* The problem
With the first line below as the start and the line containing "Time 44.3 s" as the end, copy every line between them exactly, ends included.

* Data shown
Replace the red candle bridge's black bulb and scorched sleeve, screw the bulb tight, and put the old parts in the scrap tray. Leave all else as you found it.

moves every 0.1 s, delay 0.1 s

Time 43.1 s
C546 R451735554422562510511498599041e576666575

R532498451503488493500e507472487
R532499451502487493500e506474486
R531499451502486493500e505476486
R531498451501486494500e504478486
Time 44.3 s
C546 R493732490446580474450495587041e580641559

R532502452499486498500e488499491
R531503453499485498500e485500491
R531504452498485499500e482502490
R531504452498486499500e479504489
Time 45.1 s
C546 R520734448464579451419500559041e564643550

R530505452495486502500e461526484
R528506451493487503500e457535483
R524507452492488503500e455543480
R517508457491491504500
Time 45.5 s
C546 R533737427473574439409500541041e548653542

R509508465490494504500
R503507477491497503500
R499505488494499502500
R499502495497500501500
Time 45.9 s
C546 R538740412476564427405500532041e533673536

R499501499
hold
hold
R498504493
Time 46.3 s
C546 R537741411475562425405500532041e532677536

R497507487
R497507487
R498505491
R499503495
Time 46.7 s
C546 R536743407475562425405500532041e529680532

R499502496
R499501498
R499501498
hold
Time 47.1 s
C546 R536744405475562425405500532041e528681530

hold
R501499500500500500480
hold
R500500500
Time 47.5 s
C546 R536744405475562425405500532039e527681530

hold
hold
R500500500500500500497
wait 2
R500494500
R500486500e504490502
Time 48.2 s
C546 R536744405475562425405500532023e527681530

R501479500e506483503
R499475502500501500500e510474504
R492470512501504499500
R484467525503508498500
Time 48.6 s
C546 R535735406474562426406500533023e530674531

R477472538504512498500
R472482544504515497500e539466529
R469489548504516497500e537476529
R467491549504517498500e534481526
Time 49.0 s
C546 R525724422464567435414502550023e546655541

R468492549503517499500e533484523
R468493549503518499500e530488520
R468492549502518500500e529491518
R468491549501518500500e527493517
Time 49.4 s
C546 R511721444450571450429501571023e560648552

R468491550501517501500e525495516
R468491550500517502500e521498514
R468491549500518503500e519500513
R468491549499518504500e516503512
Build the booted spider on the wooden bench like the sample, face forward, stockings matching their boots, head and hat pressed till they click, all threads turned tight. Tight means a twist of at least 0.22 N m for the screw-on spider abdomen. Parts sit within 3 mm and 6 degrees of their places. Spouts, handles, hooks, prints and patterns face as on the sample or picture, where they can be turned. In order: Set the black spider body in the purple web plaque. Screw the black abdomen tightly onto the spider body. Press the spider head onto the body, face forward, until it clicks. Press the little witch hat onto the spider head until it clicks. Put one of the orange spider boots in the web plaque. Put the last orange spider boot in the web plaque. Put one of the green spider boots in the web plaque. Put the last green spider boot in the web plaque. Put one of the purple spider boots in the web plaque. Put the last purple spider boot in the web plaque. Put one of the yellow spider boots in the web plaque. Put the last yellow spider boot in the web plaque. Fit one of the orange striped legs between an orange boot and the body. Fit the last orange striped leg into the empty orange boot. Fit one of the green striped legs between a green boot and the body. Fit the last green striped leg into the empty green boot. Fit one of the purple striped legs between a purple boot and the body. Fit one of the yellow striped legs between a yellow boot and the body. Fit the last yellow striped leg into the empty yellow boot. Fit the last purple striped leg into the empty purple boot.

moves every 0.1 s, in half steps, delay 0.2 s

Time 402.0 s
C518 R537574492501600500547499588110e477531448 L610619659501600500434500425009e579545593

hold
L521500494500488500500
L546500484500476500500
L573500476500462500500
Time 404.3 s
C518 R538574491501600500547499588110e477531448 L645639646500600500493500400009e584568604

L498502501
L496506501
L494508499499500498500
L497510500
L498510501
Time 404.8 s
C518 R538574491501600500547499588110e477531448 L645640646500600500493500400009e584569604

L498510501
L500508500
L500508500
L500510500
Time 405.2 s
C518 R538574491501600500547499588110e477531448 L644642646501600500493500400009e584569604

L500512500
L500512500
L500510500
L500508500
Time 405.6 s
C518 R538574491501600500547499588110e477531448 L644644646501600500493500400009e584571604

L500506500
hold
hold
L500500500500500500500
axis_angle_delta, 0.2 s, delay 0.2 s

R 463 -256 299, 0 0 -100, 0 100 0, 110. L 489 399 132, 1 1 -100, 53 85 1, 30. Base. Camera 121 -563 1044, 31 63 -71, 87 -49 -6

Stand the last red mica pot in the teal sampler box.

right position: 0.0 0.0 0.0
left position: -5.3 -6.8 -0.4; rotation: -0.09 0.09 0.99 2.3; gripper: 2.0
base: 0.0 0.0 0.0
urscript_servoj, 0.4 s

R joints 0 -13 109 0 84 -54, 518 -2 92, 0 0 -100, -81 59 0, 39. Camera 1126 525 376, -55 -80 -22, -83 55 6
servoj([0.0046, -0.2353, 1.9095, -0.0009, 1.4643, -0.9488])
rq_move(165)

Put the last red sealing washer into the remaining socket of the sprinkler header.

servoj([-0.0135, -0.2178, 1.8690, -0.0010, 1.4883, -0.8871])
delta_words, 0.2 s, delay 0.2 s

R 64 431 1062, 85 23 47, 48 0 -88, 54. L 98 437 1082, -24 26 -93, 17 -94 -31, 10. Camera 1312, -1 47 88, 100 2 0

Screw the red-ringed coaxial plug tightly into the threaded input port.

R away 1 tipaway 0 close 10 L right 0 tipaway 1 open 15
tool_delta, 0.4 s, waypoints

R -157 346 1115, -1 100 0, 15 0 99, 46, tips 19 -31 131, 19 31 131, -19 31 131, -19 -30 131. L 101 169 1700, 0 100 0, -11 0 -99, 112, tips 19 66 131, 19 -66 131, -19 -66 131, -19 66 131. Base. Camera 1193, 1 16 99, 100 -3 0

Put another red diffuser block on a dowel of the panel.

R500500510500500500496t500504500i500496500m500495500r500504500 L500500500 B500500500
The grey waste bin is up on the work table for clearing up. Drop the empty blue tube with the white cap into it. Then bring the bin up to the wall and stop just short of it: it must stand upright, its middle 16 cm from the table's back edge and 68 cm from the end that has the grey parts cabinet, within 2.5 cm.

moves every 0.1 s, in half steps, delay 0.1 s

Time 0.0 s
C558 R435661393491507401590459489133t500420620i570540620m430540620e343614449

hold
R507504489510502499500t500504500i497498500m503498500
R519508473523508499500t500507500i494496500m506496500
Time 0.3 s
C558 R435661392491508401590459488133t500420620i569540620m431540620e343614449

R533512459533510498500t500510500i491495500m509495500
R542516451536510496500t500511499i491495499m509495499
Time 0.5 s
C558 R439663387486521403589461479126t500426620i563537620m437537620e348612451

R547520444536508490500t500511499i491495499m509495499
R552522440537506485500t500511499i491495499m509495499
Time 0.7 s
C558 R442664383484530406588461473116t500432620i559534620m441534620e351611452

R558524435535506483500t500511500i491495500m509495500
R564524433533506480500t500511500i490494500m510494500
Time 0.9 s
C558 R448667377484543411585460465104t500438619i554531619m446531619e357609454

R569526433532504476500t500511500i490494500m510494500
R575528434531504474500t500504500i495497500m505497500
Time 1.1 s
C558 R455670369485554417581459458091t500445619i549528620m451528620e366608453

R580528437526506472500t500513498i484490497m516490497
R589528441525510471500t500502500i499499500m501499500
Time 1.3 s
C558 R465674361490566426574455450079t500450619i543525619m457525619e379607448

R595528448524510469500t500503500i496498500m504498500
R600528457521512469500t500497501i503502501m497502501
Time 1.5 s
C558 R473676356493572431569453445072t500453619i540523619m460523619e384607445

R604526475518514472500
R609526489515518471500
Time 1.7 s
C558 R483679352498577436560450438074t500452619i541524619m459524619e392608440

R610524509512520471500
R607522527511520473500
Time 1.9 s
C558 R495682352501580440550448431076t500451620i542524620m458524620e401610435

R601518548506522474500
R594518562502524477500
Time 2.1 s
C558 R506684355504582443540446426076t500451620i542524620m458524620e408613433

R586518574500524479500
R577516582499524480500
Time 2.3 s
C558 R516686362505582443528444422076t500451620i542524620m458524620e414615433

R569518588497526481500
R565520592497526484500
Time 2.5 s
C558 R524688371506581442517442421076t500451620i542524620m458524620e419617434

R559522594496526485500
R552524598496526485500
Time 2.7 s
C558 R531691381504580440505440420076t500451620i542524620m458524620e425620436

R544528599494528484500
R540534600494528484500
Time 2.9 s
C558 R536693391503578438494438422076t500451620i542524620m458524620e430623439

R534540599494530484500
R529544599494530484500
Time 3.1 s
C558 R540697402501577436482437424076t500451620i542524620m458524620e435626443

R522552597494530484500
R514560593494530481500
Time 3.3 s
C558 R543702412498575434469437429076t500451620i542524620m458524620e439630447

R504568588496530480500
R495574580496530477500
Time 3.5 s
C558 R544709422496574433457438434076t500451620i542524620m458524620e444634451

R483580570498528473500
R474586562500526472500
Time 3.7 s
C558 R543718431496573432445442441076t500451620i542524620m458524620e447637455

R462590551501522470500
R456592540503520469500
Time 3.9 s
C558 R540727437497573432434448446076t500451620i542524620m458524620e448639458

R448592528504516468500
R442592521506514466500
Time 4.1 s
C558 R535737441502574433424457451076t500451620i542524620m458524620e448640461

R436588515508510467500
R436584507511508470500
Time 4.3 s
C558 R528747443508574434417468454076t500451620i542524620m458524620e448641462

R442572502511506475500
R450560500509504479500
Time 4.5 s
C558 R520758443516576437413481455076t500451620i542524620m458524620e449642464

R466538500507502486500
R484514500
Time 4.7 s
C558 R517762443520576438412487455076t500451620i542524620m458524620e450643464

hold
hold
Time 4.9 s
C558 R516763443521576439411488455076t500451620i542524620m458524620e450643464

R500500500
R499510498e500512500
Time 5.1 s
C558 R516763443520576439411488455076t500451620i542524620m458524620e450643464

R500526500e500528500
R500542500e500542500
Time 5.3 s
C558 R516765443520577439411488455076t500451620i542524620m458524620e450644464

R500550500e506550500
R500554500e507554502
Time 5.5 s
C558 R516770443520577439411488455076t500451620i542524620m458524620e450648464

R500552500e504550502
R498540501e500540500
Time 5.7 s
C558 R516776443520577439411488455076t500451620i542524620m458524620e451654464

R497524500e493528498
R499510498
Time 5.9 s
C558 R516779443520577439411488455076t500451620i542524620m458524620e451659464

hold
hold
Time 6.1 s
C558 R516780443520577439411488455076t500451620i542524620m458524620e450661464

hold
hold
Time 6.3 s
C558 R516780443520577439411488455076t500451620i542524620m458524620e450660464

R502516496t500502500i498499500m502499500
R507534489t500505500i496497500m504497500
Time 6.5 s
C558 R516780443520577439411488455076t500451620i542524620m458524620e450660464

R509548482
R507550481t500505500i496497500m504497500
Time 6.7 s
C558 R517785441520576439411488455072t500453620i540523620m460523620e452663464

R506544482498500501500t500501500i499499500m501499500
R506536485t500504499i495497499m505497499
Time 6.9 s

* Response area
Replace the red candle bridge's black bulb and scorched sleeve, screw the bulb tight, and put the old parts in the scrap tray. Leave all else as you found it.

moves every 0.1 s, delay 0.1 s

Time 43.1 s
C546 R451735554422562510511498599041e576666575

R532498451503488493500e507472487
R532499451502487493500e506474486
R531499451502486493500e505476486
R531498451501486494500e504478486
Time 44.3 s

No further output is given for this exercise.